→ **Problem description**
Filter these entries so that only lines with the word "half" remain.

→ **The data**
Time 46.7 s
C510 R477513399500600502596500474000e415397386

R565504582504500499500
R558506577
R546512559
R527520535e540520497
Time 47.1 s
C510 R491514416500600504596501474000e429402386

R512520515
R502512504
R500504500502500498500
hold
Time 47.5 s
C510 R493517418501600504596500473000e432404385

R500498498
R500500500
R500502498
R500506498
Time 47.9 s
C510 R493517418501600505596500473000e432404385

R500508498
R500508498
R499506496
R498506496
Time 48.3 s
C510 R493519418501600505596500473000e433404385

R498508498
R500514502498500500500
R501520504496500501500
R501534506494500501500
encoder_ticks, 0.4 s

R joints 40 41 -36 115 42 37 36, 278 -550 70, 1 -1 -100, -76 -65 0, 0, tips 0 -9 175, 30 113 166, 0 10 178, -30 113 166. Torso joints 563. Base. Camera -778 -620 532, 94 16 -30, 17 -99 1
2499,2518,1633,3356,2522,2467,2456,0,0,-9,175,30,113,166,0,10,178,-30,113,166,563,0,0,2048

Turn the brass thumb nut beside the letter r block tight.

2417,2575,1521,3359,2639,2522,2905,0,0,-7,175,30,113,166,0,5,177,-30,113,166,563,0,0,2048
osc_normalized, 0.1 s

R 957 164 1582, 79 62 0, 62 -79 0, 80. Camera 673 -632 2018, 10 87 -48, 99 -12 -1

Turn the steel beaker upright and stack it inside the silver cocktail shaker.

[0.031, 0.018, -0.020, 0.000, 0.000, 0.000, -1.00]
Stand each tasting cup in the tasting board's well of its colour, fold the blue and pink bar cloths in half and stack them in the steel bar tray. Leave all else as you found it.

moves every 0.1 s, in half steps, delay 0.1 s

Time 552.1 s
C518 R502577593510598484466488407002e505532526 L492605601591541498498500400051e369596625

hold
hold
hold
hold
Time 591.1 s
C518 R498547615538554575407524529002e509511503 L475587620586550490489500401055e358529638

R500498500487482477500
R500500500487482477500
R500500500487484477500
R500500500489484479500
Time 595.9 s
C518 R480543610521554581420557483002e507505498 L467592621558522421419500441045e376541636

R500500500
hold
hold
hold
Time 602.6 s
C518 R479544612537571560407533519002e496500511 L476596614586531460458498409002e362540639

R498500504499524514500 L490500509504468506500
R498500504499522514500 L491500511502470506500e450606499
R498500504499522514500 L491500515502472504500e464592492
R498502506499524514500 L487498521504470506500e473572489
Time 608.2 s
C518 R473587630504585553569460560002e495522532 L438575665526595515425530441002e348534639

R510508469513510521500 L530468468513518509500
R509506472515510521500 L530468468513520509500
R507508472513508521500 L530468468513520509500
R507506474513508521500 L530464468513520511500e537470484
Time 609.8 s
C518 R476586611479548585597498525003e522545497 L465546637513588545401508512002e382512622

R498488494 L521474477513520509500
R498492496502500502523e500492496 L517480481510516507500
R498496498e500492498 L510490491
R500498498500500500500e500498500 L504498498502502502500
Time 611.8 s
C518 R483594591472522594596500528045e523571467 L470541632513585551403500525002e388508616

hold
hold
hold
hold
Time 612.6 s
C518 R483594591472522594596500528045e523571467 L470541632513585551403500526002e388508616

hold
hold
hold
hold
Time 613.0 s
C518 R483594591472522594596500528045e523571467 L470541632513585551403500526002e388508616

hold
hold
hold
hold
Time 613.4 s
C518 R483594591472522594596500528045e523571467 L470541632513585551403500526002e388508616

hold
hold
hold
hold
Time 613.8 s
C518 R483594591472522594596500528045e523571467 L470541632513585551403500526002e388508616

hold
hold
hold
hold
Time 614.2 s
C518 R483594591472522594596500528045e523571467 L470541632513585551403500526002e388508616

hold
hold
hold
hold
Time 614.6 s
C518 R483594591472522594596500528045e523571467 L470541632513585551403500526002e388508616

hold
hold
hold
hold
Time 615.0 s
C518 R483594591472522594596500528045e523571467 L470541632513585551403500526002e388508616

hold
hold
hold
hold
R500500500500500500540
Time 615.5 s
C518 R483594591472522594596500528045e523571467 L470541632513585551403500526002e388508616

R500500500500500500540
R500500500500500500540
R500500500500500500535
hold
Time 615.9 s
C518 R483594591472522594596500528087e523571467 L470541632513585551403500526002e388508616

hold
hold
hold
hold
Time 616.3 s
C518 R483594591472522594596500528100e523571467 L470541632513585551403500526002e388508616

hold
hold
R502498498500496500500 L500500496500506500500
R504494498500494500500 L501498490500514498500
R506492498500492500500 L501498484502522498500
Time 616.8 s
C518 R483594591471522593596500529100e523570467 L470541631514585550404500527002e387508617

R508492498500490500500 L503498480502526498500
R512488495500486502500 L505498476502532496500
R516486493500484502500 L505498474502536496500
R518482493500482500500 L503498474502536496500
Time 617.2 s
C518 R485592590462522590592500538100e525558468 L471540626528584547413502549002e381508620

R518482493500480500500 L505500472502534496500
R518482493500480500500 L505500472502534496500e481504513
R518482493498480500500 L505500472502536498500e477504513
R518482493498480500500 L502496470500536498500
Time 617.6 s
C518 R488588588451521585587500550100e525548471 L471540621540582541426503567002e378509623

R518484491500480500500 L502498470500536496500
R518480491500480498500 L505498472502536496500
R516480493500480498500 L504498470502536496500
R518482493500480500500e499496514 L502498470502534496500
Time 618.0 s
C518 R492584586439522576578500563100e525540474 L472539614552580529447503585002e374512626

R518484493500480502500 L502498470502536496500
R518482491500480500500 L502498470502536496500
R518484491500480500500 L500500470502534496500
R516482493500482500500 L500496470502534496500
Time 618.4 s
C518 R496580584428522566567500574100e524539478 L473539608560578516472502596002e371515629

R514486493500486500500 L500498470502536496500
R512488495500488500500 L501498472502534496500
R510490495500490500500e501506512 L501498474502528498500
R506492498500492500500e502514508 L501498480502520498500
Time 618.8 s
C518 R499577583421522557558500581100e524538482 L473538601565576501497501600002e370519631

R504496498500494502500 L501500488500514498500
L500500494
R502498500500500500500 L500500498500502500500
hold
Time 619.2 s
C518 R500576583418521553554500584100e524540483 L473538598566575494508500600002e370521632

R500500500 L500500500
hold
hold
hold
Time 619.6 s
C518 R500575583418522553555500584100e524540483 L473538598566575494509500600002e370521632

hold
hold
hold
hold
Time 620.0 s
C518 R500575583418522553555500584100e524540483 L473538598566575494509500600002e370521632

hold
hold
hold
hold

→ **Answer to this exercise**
Stand each tasting cup in the tasting board's well of its colour, fold the blue and pink bar cloths in half and stack them in the steel bar tray. Leave all else as you found it.
moves every 0.1 s, in half steps, delay 0.1 s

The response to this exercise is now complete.